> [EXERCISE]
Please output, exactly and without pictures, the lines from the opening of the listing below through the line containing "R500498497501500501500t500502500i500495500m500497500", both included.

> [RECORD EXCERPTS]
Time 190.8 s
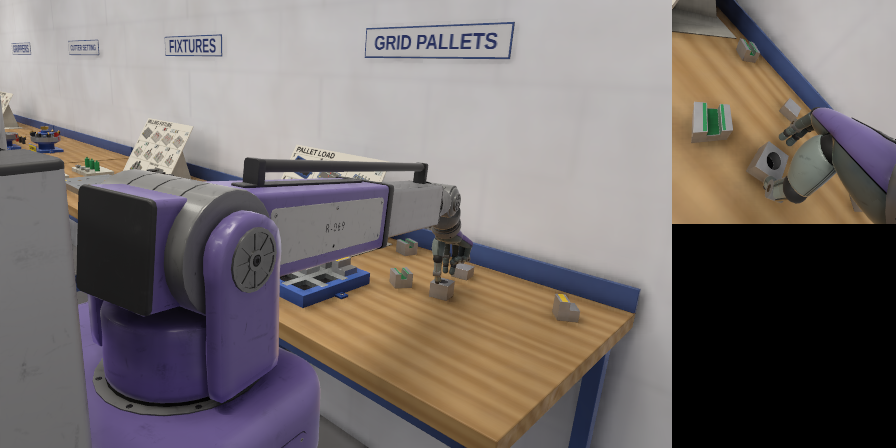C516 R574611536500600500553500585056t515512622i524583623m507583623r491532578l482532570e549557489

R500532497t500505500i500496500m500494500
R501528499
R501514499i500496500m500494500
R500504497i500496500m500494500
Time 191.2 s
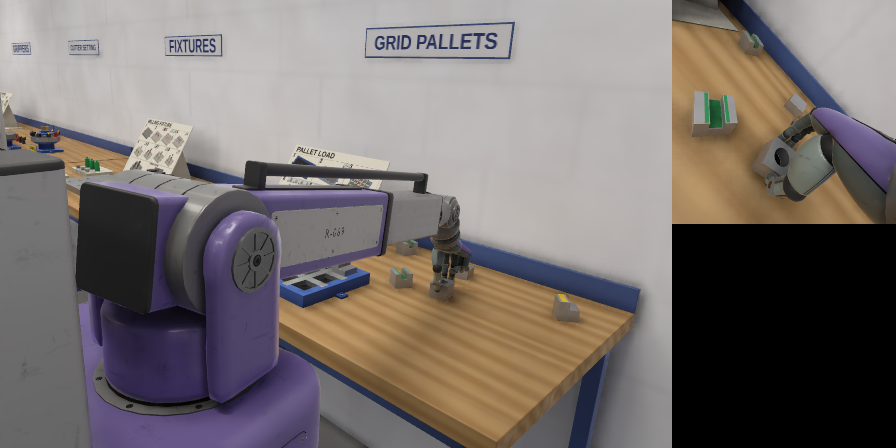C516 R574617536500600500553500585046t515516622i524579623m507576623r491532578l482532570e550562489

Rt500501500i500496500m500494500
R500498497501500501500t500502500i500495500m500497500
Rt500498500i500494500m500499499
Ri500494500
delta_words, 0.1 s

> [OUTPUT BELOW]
Time 190.8 s
C516 R574611536500600500553500585056t515512622i524583623m507583623r491532578l482532570e549557489

R500532497t500505500i500496500m500494500
R501528499
R501514499i500496500m500494500
R500504497i500496500m500494500
Time 191.2 s
C516 R574617536500600500553500585046t515516622i524579623m507576623r491532578l482532570e550562489

Rt500501500i500496500m500494500
R500498497501500501500t500502500i500495500m500497500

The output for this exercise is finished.